The summoning of the heads of the two government institutions that are critical in ensuring road safety comes hot on the heels of an audit undertaken by the committee, which showed that at least 507 Kenyans have died in traffic related incidents and thousands others were injured during the months of July and August.

The summoning also came after Mwingi Central MP Gideon Mulyungi complained of complacency among the KeNHA officials, a trend he said is worrying to the safety of road users.

“There is a time I took KeNHA officers to Mwingi to identify the black spots and ensure that proper road signage is done as well as putting up speed humps, signage and guard rails among others. They did nothing and two months later, there was a road crash in one of the areas I had identified with them,” Mr Mulyungi said of the accident that left 10 school children dead in August this year.
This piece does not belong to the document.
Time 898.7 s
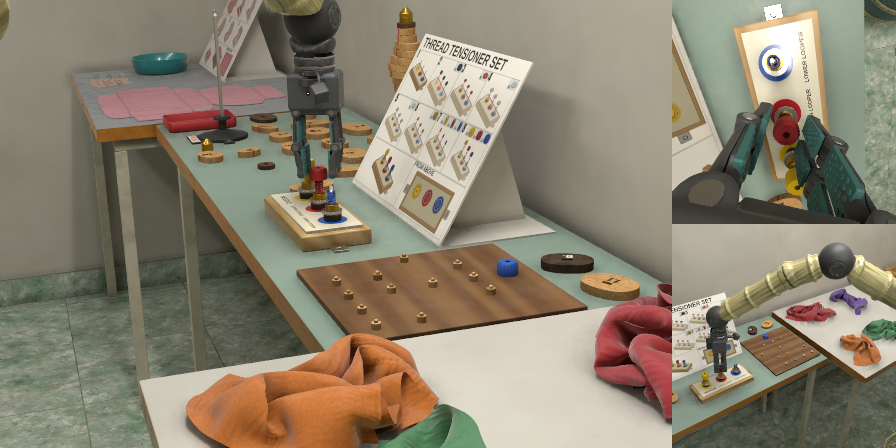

The MP said that he has also spoken to the KeNHA boss several times but nothing seems to be moving and that the only thing that was done after the horror crash was to install roadway rumble strips which other than warning motorists, does not control the speed.

“The other areas remain unattended to, not forgetting the many bridges that have no guard rails,” the MP said.

According to experts, the effectiveness of roadway strips is not as well established as shoulder rumble strips.

KeNHA has the responsibility of managing, developing, rehabilitating and maintaining the international trunk roads linking international boundaries.

In January, President Uhuru Kenyatta ordered NTSA officers be withdrawn from Kenyan roads to pave the way for the traffic police officers.